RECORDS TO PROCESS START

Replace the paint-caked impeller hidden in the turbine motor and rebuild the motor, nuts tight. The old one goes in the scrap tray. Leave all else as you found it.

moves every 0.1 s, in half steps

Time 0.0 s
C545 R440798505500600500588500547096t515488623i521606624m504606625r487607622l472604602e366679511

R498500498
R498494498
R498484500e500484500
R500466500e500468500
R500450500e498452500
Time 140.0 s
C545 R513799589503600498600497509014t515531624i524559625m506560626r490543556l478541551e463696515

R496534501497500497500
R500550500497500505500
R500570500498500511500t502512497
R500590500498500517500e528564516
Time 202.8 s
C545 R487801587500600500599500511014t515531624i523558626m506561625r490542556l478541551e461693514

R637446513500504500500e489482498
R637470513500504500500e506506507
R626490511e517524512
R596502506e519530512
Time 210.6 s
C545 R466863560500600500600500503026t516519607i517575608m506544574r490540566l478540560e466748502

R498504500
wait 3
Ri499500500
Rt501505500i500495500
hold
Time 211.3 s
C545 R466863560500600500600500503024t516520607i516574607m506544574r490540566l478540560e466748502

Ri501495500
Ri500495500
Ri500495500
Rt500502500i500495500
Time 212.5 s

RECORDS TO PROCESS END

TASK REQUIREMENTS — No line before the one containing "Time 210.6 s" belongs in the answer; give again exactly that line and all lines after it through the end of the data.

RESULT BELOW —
Time 210.6 s
C545 R466863560500600500600500503026t516519607i517575608m506544574r490540566l478540560e466748502

R498504500
wait 3
Ri499500500
Rt501505500i500495500
hold
Time 211.3 s
C545 R466863560500600500600500503024t516520607i516574607m506544574r490540566l478540560e466748502

Ri501495500
Ri500495500
Ri500495500
Rt500502500i500495500
Time 212.5 s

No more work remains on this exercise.